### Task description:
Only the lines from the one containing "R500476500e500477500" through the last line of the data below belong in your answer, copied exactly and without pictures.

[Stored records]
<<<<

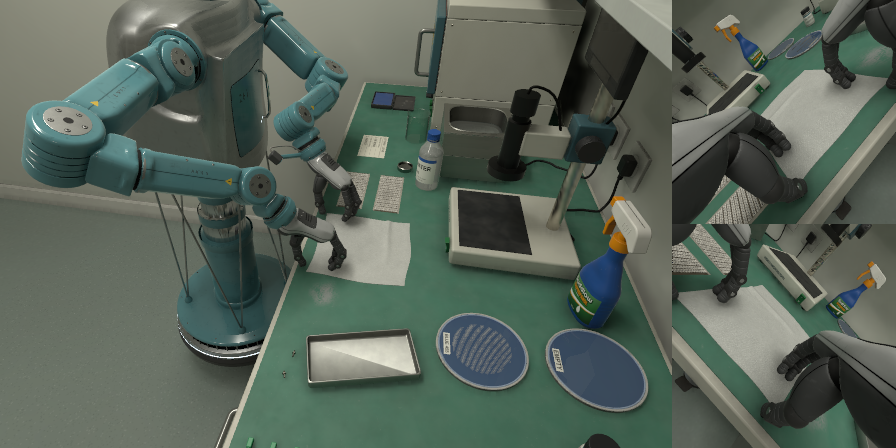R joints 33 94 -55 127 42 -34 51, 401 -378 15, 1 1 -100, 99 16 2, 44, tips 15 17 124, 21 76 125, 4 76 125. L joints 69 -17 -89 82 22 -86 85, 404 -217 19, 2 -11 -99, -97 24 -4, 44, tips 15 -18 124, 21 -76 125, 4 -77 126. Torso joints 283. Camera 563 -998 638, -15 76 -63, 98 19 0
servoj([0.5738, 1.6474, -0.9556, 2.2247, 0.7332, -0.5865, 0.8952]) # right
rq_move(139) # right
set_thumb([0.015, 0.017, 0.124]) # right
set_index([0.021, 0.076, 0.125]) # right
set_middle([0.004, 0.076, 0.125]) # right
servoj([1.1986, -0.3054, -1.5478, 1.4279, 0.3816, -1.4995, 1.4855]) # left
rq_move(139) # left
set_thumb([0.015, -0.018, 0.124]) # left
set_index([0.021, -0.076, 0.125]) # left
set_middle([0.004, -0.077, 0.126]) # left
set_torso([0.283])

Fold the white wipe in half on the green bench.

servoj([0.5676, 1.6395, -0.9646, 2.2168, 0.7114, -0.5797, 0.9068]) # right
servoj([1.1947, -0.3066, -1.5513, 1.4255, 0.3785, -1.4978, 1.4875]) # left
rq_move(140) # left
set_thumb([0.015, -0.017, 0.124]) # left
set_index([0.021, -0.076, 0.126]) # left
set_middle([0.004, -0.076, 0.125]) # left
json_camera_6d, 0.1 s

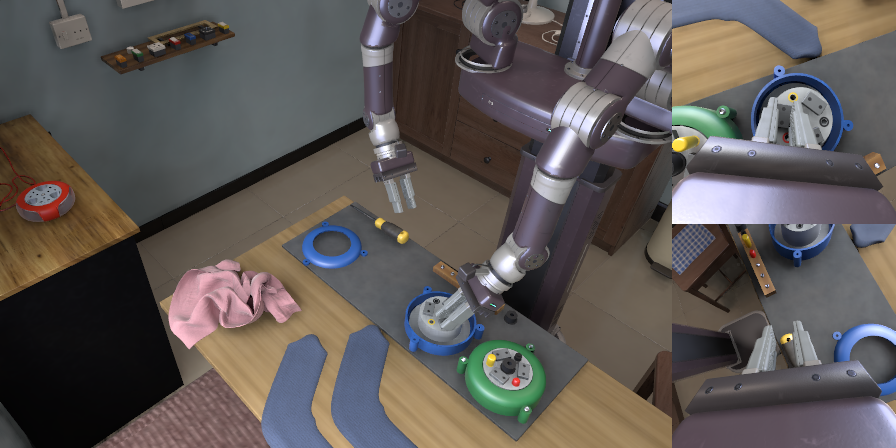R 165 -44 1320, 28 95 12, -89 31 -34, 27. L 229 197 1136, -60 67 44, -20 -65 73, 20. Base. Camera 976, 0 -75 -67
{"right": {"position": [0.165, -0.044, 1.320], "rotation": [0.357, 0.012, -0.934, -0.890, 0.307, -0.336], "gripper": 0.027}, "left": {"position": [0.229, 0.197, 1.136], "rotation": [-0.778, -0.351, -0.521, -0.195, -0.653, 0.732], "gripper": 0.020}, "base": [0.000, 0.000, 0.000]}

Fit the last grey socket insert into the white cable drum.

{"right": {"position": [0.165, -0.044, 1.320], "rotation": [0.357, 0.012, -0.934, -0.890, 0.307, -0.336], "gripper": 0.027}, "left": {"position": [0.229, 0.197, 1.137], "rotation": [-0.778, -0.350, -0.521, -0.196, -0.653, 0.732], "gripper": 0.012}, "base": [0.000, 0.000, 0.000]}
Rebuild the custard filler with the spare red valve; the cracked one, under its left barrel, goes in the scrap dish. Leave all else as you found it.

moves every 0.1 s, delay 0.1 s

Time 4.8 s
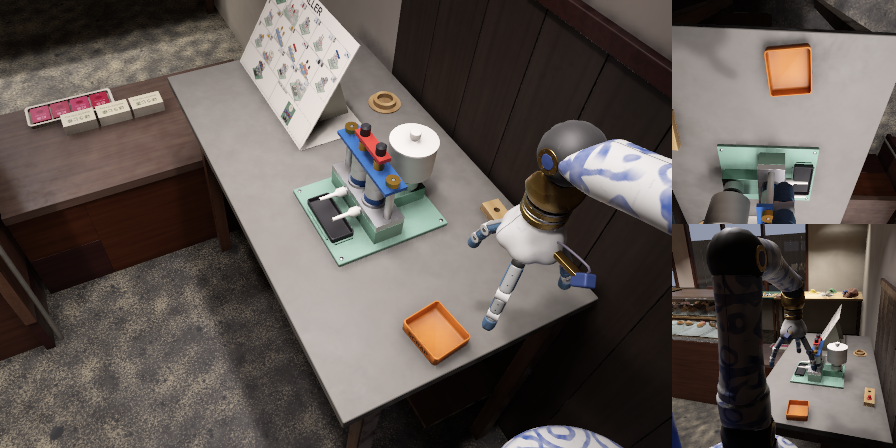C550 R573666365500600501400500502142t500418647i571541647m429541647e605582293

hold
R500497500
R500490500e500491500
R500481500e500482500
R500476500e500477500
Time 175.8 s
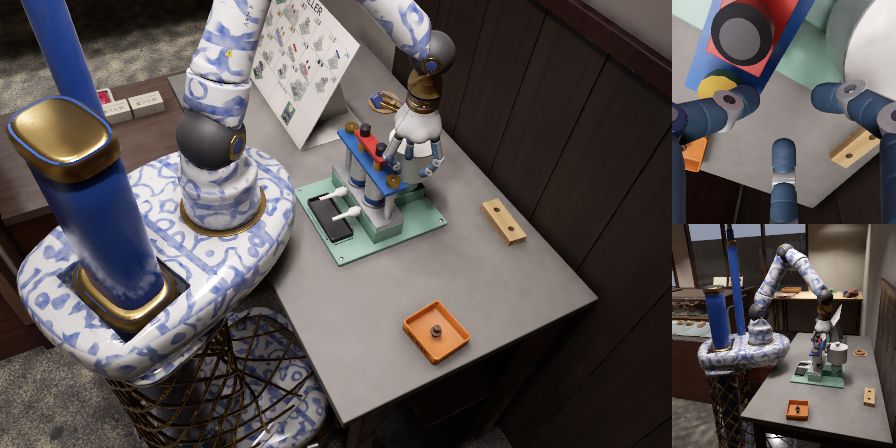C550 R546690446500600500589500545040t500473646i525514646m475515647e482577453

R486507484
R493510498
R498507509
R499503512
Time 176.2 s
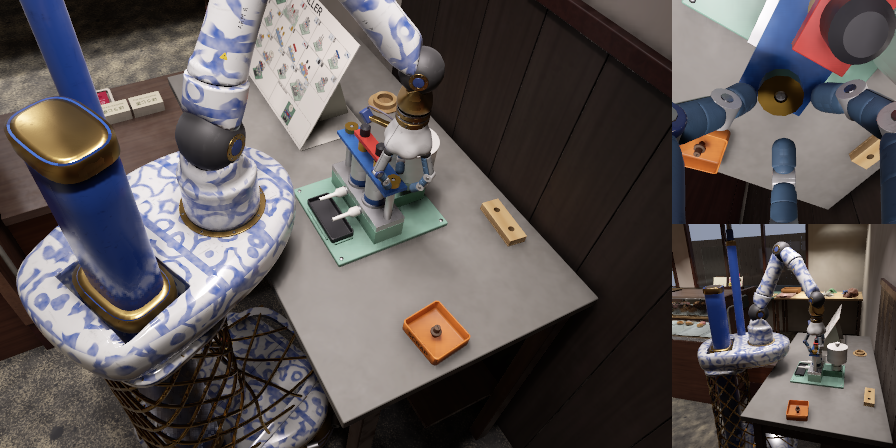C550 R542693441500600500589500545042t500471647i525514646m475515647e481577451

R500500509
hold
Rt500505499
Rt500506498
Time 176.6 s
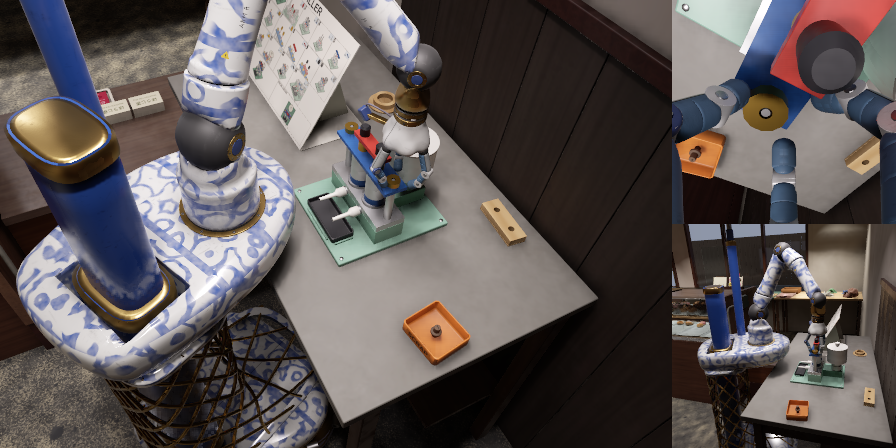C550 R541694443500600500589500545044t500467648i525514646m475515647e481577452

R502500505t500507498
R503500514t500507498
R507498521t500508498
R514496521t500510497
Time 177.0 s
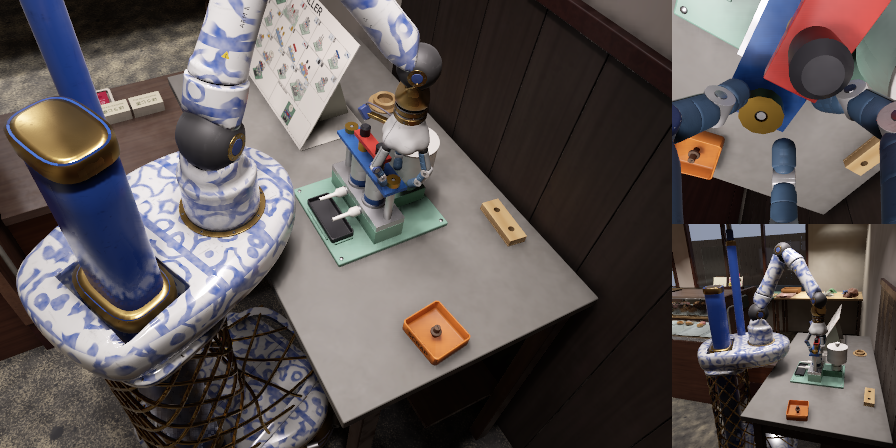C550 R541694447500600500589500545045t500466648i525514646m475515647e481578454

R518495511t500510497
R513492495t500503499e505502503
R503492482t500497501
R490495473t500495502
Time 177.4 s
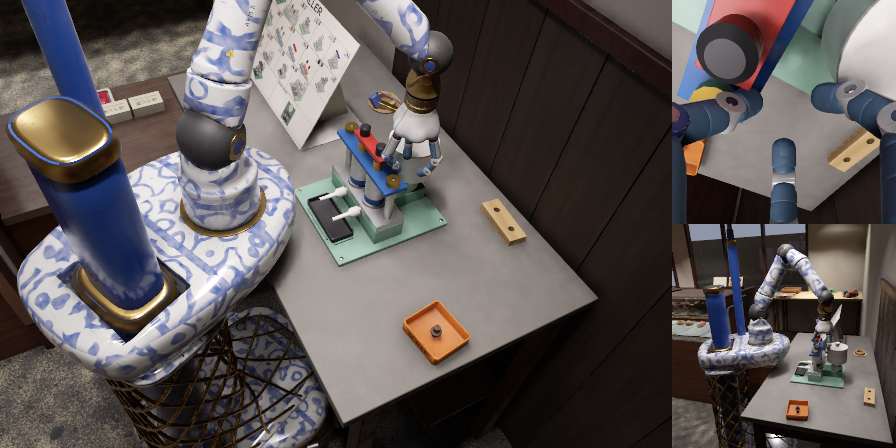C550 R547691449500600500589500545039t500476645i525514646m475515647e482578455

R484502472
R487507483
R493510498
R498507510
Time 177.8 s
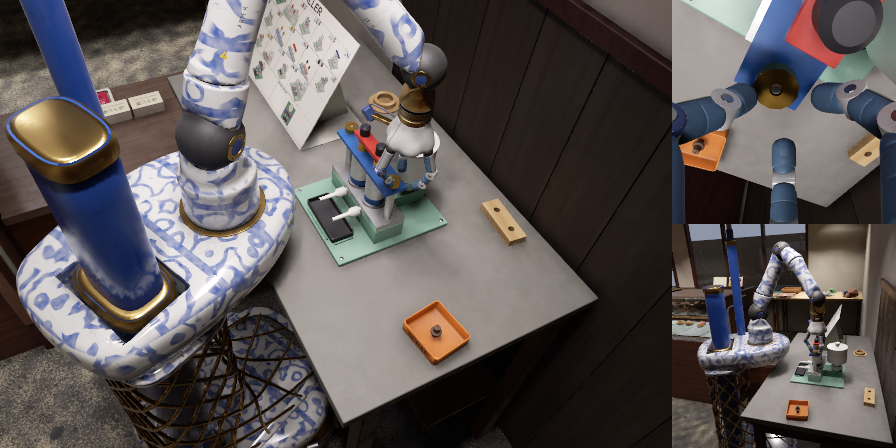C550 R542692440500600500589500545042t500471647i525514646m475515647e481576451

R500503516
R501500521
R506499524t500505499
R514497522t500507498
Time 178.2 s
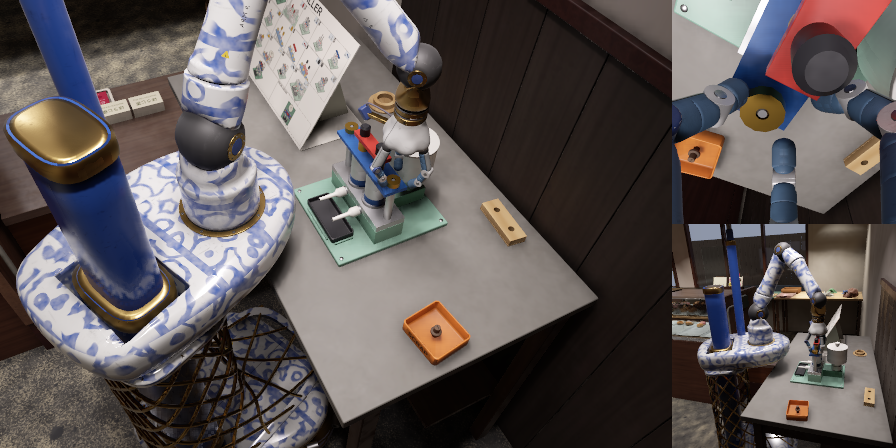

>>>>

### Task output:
R500476500e500477500
Time 175.8 s
C550 R546690446500600500589500545040t500473646i525514646m475515647e482577453

R486507484
R493510498
R498507509
R499503512
Time 176.2 s
C550 R542693441500600500589500545042t500471647i525514646m475515647e481577451

R500500509
hold
Rt500505499
Rt500506498
Time 176.6 s
C550 R541694443500600500589500545044t500467648i525514646m475515647e481577452

R502500505t500507498
R503500514t500507498
R507498521t500508498
R514496521t500510497
Time 177.0 s
C550 R541694447500600500589500545045t500466648i525514646m475515647e481578454

R518495511t500510497
R513492495t500503499e505502503
R503492482t500497501
R490495473t500495502
Time 177.4 s
C550 R547691449500600500589500545039t500476645i525514646m475515647e482578455

R484502472
R487507483
R493510498
R498507510
Time 177.8 s
C550 R542692440500600500589500545042t500471647i525514646m475515647e481576451

R500503516
R501500521
R506499524t500505499
R514497522t500507498
Time 178.2 s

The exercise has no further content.